Monday, Feb. 18, 1935

Roosevelt Flayed

Editor Lewis Oliver Hartman of Zion's Herald, 112-year-old voice of Methodism in New England, had heard no "call to prayer from the pen of the present President of the United States." He felt "impressed with the crying need of such a summons at a time like this." So Editor Hartman printed on the cover of his last week's issue a call to prayer by Abraham Lincoln and on his editorial page he sorrowfully flayed Franklin D. Roosevelt.

"To be sure," wrote Editor Hartman, "there is here and there a little lip-service to the Almighty and upon occasion the President worships in a historic Washington church. Doubtless in his private life he recognizes an Unseen Power. But we cannot forget that Franklin D. Roosevelt inaugurated his term, not by any provision to quench the spiritual thirst of the American people with the water that springs up into eternal life, but with the unloosing of the liquor evil. . . ."

Calling the President's efforts to end unemployment a "noble ministry," Editor Hartman nevertheless declared: "But the whole task of reconstruction has been conceived in materialistic terms.
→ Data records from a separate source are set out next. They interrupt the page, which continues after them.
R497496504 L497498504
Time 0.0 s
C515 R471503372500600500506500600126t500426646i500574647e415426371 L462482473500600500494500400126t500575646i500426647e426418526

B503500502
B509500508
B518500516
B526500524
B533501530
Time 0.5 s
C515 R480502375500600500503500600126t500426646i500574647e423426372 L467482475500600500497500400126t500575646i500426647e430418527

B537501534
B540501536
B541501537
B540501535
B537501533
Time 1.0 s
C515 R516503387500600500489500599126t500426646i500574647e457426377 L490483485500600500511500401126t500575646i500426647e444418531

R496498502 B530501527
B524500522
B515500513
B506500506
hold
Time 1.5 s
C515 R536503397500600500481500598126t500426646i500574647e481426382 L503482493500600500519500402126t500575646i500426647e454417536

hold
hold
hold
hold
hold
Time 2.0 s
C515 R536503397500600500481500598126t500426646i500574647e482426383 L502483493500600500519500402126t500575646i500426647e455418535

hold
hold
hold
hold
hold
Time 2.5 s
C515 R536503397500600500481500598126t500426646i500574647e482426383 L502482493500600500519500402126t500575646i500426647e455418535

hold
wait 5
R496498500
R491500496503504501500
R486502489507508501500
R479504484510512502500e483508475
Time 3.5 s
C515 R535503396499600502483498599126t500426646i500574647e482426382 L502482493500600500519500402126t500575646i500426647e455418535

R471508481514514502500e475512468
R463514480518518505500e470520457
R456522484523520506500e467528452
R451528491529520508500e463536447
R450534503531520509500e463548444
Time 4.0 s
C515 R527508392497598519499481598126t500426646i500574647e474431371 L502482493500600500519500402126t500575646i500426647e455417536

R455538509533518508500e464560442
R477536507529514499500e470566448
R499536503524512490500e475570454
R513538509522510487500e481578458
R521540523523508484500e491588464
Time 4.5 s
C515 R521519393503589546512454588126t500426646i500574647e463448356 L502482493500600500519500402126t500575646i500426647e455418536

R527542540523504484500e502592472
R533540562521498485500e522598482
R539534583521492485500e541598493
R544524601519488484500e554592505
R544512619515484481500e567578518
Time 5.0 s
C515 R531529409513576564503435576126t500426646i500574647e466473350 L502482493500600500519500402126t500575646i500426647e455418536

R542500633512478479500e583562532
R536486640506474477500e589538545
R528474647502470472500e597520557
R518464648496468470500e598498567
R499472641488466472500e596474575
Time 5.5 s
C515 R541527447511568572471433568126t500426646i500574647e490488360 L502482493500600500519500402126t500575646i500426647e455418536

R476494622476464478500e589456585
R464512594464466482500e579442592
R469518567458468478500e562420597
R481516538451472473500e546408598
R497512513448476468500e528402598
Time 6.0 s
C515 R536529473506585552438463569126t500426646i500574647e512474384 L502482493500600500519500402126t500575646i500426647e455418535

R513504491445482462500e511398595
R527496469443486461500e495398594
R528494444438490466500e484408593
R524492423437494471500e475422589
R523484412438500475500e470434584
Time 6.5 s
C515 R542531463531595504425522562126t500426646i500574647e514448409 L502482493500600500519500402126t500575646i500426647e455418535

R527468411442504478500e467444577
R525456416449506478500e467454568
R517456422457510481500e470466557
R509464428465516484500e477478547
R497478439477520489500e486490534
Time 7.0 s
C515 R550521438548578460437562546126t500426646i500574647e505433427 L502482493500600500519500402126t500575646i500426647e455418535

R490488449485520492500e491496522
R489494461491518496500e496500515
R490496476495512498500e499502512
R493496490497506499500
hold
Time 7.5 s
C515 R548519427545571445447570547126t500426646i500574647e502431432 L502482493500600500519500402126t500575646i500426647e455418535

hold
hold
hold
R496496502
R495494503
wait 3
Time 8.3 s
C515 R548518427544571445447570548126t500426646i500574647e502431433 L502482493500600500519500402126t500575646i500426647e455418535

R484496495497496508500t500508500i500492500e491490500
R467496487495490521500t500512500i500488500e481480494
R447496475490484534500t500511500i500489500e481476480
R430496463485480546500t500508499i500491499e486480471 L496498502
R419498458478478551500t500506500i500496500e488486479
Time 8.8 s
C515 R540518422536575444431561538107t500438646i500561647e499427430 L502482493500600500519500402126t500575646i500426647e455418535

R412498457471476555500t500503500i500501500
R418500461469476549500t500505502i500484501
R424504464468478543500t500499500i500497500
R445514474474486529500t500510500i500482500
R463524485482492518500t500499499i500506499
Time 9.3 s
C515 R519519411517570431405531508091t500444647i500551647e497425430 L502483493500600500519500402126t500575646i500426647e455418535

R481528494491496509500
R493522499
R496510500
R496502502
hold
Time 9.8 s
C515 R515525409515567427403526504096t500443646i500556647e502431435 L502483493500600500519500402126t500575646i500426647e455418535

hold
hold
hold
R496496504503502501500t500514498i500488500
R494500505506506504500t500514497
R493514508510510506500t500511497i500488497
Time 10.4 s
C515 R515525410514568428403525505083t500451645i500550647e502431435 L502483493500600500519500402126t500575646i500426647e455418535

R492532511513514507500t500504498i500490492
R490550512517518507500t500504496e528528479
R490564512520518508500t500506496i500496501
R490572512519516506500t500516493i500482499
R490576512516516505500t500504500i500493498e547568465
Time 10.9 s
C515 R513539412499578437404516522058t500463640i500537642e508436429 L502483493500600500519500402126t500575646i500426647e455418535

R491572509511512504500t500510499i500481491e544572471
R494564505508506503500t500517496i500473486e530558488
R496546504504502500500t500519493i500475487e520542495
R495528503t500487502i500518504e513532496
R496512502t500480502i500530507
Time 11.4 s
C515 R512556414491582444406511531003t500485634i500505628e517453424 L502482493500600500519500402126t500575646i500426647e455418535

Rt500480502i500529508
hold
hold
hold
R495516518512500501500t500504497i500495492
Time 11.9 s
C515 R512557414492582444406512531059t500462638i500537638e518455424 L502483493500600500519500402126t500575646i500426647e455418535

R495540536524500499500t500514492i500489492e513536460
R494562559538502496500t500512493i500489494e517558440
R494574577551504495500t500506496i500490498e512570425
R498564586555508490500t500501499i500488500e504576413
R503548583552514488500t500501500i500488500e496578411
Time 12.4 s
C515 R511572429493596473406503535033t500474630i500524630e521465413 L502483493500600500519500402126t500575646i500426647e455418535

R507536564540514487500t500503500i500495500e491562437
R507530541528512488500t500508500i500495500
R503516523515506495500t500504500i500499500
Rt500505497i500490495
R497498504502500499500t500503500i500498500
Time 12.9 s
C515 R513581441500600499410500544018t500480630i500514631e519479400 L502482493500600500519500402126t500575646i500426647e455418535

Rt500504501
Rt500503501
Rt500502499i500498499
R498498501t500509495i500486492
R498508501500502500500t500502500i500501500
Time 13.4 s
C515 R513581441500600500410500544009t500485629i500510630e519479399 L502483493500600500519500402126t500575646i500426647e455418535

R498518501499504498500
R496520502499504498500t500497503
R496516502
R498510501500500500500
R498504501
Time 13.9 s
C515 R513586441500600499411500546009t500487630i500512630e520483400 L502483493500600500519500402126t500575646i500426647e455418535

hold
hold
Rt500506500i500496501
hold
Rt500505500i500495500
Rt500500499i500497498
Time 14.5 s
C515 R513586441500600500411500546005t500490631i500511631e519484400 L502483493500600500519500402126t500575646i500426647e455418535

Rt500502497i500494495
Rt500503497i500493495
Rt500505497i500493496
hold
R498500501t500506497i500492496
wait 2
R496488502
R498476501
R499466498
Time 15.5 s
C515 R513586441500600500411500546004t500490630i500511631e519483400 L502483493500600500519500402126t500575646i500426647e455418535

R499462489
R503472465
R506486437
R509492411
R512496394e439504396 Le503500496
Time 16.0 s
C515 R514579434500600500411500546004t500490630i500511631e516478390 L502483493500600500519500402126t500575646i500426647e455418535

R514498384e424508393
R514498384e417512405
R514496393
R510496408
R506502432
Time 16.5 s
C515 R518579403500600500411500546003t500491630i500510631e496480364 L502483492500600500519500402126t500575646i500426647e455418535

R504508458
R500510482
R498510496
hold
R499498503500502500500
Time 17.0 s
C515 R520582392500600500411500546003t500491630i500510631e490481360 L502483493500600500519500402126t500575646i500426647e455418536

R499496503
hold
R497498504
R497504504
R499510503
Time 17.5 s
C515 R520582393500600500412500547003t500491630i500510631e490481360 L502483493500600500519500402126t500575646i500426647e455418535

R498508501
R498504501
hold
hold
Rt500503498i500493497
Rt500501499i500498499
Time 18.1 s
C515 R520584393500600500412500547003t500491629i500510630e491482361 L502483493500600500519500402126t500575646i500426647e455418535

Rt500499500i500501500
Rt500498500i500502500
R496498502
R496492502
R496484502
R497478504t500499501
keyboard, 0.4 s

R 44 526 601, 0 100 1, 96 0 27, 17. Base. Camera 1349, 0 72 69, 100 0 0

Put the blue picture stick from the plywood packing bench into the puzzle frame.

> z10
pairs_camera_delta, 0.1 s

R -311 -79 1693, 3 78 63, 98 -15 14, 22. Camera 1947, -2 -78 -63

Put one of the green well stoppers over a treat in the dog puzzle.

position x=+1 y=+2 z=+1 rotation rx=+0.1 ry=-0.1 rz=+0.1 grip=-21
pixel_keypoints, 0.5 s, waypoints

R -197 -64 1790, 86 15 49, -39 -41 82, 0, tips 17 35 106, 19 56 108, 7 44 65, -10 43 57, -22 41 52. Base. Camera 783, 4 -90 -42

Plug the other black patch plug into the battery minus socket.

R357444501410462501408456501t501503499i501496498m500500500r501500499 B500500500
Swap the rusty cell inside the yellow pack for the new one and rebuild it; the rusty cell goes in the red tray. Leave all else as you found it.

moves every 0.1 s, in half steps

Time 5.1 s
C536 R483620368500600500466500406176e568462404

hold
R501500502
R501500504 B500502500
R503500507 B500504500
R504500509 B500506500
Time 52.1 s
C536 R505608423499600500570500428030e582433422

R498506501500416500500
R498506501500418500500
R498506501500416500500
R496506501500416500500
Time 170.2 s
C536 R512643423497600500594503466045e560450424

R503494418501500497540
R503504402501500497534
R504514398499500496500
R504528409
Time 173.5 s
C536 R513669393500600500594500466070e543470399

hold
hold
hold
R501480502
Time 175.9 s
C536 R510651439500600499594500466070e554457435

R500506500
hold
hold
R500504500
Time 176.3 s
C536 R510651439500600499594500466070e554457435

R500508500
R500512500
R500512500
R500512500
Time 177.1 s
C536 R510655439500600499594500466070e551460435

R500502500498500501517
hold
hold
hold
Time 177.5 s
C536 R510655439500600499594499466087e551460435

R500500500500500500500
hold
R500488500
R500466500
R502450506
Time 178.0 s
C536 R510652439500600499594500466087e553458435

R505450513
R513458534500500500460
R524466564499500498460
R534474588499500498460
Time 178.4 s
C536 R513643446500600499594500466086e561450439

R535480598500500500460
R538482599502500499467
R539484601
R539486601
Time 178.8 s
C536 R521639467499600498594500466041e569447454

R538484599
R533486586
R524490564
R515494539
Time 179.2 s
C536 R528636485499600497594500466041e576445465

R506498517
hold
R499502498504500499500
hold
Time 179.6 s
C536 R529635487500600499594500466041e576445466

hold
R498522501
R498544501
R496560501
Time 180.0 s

God has been left out. We do not mean by this that His name has not been mentioned, but that there has been a strange and persistent failure to recognize those higher spiritual meanings and values for which the word 'God' stands. Although there are 60,000,000 church members in the United States of America, when has Franklin D. Roosevelt issued an earnest and arresting call . . . for their help in the present crisis? . . . To what extent has the President consulted with churchmen in the course of his interminable conferences with big business men and labor leaders scrambling for material advantage?"

Concluded Editor Hartman : "The President has not yet caught up with the social creed of the churches. He is dillydallying with the profitmakers. . . ."

On Zion's Herald's cover was a proclamation issued by Abraham Lincoln in 1863.* In this, one of at least three calls to prayer uttered by President Lincoln, he reminded the nation that "we have grown in numbers, wealth, and power as no other nation has ever grown; but we have forgotten God." Indeed, wrote the President, "may we not justly fear that the awful calamity of civil war which now desolates the land may be but a punishment inflicted upon us for our presumptuous sins? . . ."

Accordingly Abraham Lincoln designated April 30, 1863 as a day of "national humiliation, fasting and prayer." Citizens were to abstain from secular pursuits "and to unite at their several places of public worship and their respective homes in keeping the day holy to the Lord." Concluded the proclamation: "All this being done in sincerity and truth, let us then rest humbly in the hope authorized by the divine teachings, that the united cry of the nation will be heard on high. . . ."

*Abraham Lincoln never joined a church. Said he: "Whenever I find a church that takes as its creed, 'To love God with all one's heart and soul and strength and mind and one's neighbor as himself,' I will join that church."